Transgenes typically have all, or all but the first, intron removed. Still, splicing at cryptic splice sites occurs. This is linked to remnant exonic splice enhancer motifs. Removing these motifs alongside with other unwanted functionality will thus improve transgene efficiency.
How it works
Generating variants and selecting the best
The SequenceOptimizer software will generate 1,000 gene variants and select the best by its GC3 content. By default, target GC3 content will be the average GC3 in human one- or two-exon genes (option mean). Alternatively, you may set target GC3 to high or low selecting for highest or lowest GC3 found among generated variants.
Removing introns determines which sites are checked for ESE resemblance
The first step when generating the gene variants is to remove all introns but the first, or, if requested all introns including the first. This is to determine exonic sites in vicinity to now deleted introns. ESE resemblance will be adjusted at those sites only and at no other position in the gene.
Per default ESE motifs will be depleted (option deplete), select option enrich to enrich them instead.
Scoring synonymous codons
For each site, synonymous codons are assigned a score and selected with a probability equaling its score. Scores are assigned based on how well the codon matches human codon usage (option humanize; default), alternative strategies include maximizing GC3 content (option max-gc) and matching the position-dependent GC3 content of human one- or two-exon genes (option gc). Should ESE motifs have been provided, a strategy to score by ESE resemblance only may also be chosen (please note: this will affect only sites near deleted introns, at all other sites the sequence will remain unchanged; option raw).
At sites in vicinity to deleted introns the codon score is a mixture of strategy-score and ESE resemblance-score. You may chose to adjust ESE resemblance at all sites instead of only at sites near deleted introns. This is not recommended as it is against our current understanding of ESEs, but may prove useful at times, e.g. when tweaking natural one-exon genes.
Synonymous codons at 6-fold degenerate sites
At 6-fold degenerate sites (leucine, serine or alanine positions) all six synonymous codons are scored per default. You can specify to restrict codons to those of the respective 2- or 4-codon sub-box instead.

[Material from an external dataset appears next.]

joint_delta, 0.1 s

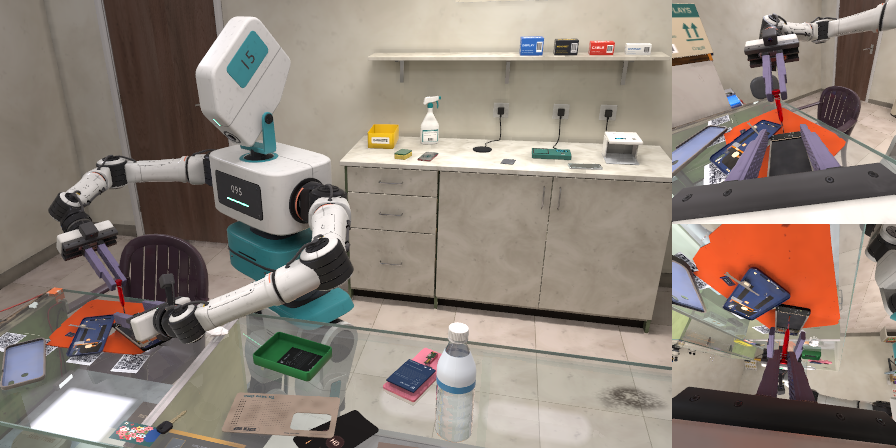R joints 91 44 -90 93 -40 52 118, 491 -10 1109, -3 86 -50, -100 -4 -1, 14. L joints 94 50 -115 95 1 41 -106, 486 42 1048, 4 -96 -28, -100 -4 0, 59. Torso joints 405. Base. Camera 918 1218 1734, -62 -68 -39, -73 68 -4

Dealing with restriction sites
To preserve restriction sites already present in the sequence, please provide the corresponding recognition sequence(s) in the keep intact input tab. The SequenceOptimizer software will leave those sites intact when tweaking the gene.
Similarly, you may specify recognition sequences that are to be avoided. Please note: this will not remove restriction sites that are already present in the gene.
You may provide sites to keep intact and sites to avoid both combined or individually.